The Bre-X story will probably play itself out on the world stage for months to come, but it is now safe to say that something went terribly wrong at the company’s Busang gold project in Indonesia.
We were alarmed, along with many others, to hear that Bre-X’s chief on-site geologist, Michael de Guzman, had committed suicide by jumping from a helicopter on his way to the property to assist in a due diligence review by Freeport McMoRan Copper & Gold.
Some analysts shared this concern, simply because de Guzman was by far the most credible and experienced person on site. By this point, senior geologist John Felderhof had taken on an executive role as Bre-X’s vice-chairman.

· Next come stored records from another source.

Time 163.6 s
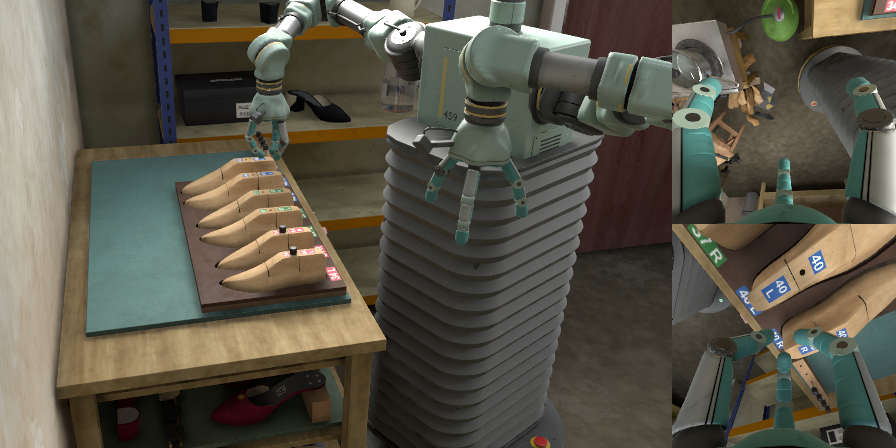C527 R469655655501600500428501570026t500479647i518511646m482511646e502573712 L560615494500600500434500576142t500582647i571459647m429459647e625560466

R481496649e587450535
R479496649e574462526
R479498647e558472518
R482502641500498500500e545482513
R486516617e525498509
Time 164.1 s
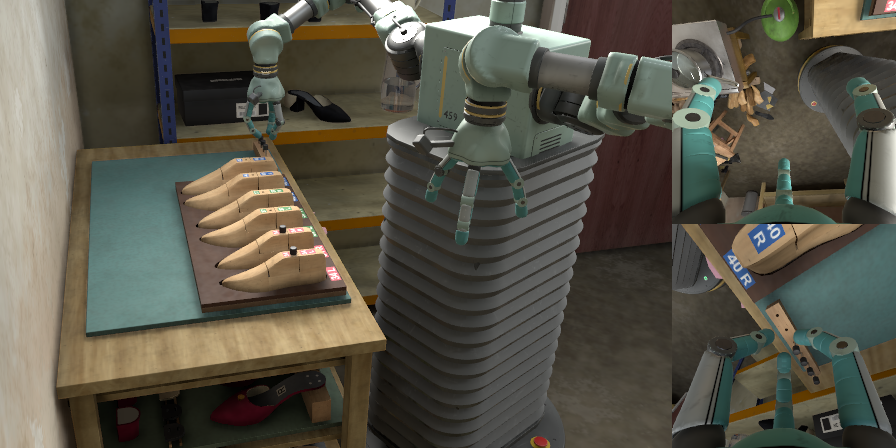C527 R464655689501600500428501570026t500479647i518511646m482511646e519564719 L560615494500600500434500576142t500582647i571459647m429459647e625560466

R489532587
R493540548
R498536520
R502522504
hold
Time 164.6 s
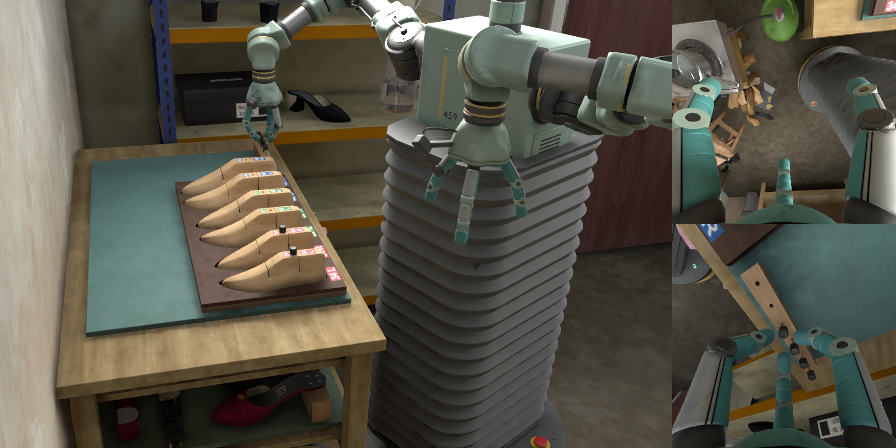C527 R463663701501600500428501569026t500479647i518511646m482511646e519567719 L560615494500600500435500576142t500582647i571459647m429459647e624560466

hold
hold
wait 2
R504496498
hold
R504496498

Without De Guzman, the “senior” technical team at Busang consisted of little more than a young geologist, and a site manager/”chief metallurgist” who, to the best of our knowledge, has no degree in either science or metallurgy.
There were no Canadian geologists in any senior capacity, which is surprising when one considers that it was supposed to be one of the largest gold deposits in the world. But, at that time, no one was arguing with success.

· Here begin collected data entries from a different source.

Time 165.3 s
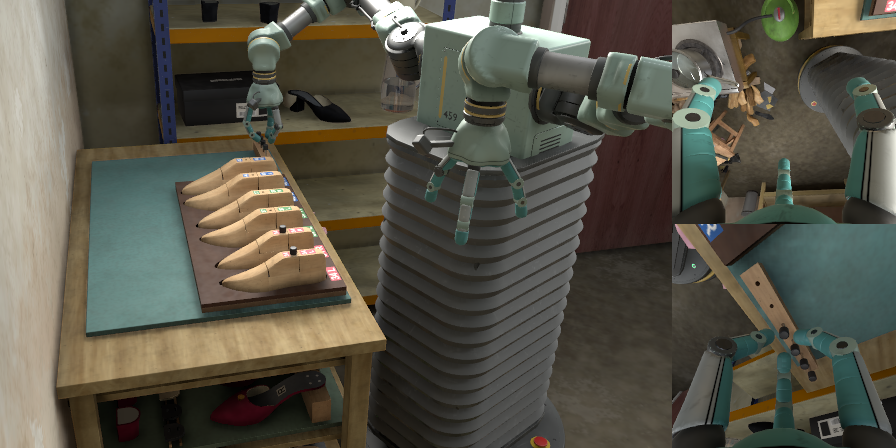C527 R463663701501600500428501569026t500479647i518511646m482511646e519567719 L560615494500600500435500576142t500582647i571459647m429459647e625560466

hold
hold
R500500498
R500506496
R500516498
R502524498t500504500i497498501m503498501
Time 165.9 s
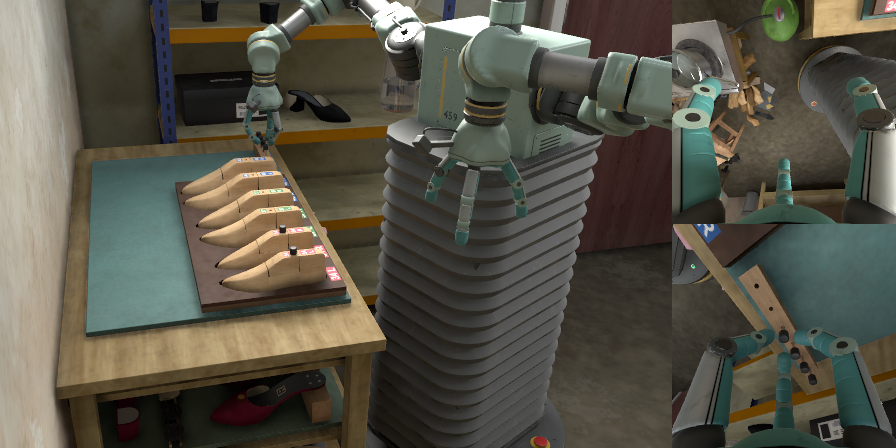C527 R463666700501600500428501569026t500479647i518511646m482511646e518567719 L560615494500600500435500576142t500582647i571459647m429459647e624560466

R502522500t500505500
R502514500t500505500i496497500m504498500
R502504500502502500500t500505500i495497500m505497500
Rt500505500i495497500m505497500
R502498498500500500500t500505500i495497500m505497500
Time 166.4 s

Everyone was reassured that a well-known engineering firm was involved in the project, gathering information necessary to complete a feasibility study. The assay laboratory had good credentials, and the ounces started to add up at such a rate that everyone — including us — had to sit up and take notice.
Busang acquired even greater credibility when senior companies began their somewhat frantic efforts to get a piece of the pie. By this time, the drills were not only continuing to add ounces, but hitting glory holes and “paystreaks” as well. Most (but not all) mining analysts were in love. There were millions and millions of ounces, and potential for millions and millions more, and who cared about actually mining the stuff if there was more gold to be found? By this point, the Indonesian government and other people began salivating to get a piece of the “largest gold deposit in the world,” thereby ushering in for posterity a unique, if somewhat bizarre, chapter in the art of the mining deal.

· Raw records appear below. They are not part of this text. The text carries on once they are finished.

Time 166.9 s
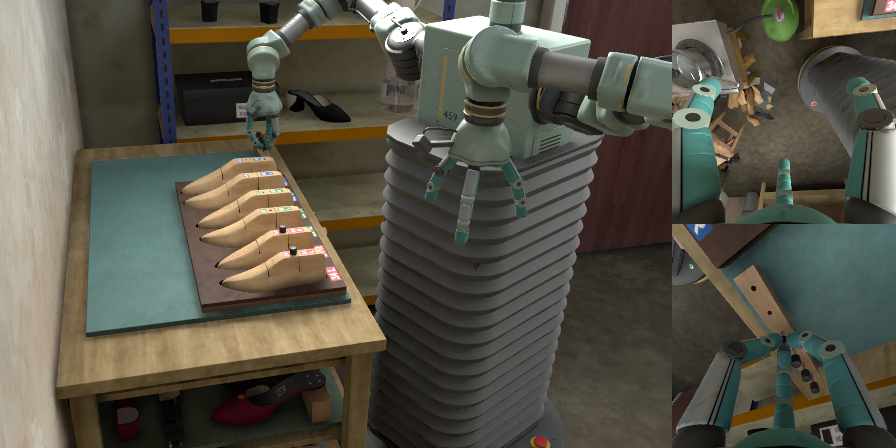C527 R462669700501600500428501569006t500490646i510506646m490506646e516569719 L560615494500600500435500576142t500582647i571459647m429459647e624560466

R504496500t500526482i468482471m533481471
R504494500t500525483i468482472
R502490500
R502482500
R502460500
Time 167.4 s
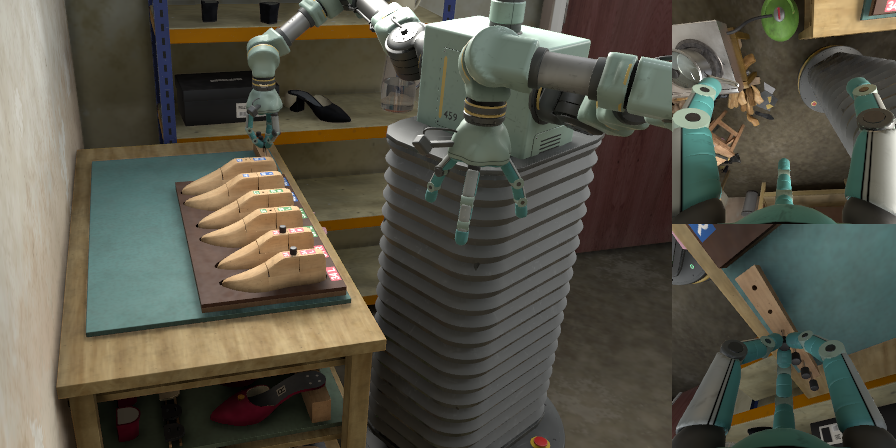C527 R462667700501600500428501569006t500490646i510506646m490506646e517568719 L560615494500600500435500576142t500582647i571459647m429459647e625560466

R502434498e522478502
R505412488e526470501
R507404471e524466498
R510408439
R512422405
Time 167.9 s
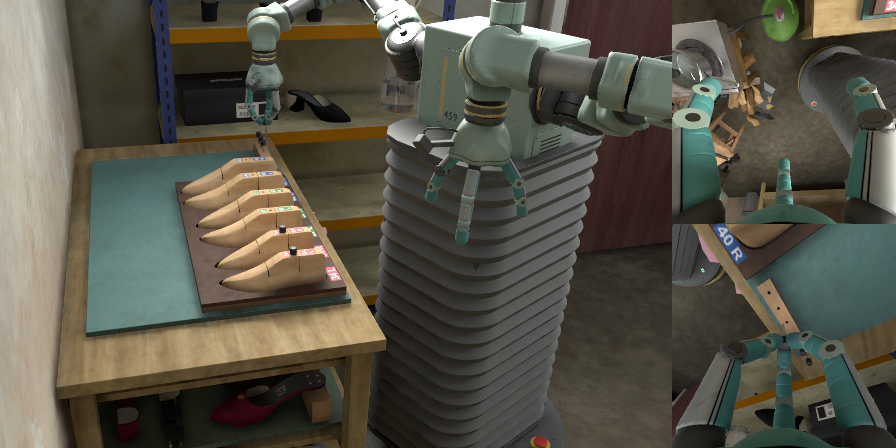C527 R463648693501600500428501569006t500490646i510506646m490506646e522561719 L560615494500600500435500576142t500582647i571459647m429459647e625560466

While we had harbored a few niggling doubts up to this point, for us the Busang bubble burst on March 20, the day de Guzman was reported to have committed suicide. For others, it burst on March 26, when Freeport announced that its drilling program had returned “insignificant amounts of gold” and that there appeared to be a strong possibility that potential resources had been “overstated” by Bre-X, because of “invalid samples” and the assaying of those samples. At this point, there were more red flags flying than at a May Day parade during Joseph Stalin’s heyday.
On March 27, Freeport released results from seven holes drilled to confirm Bre-X’s previous results. The results were a bombshell — 166 metres of 4.39 grams gold from one Bre-X hole, compared with 166 metres of zip in a Freeport hole — but even worse was the fact that Freeport had noticed “visual differences” between gold particles from core holes it had drilled and those drilled by Bre-X. This raised the possibility that Bre-X’s samples had been salted, or otherwise rendered “invalid,” most likely during the on-site sample preparation stage. Bre-X brazenly tried to skirt the issue by issuing a non-sensical press release about problems with reproducibility using fire-assay. Nowhere was it mentioned that Freeport had used the same cyanide-extraction process Bre-X had used to analyze its core. Bre-X also failed to release, on a timely basis, the findings of a check-assay program from its own engineering firm, in defiance of requests by the Toronto Stock Exchange.
We can only hope that, from the ashes of this debacle, the mining industry and securities regulators can work together to bring about reforms to ensure that nothing like this can ever happen again.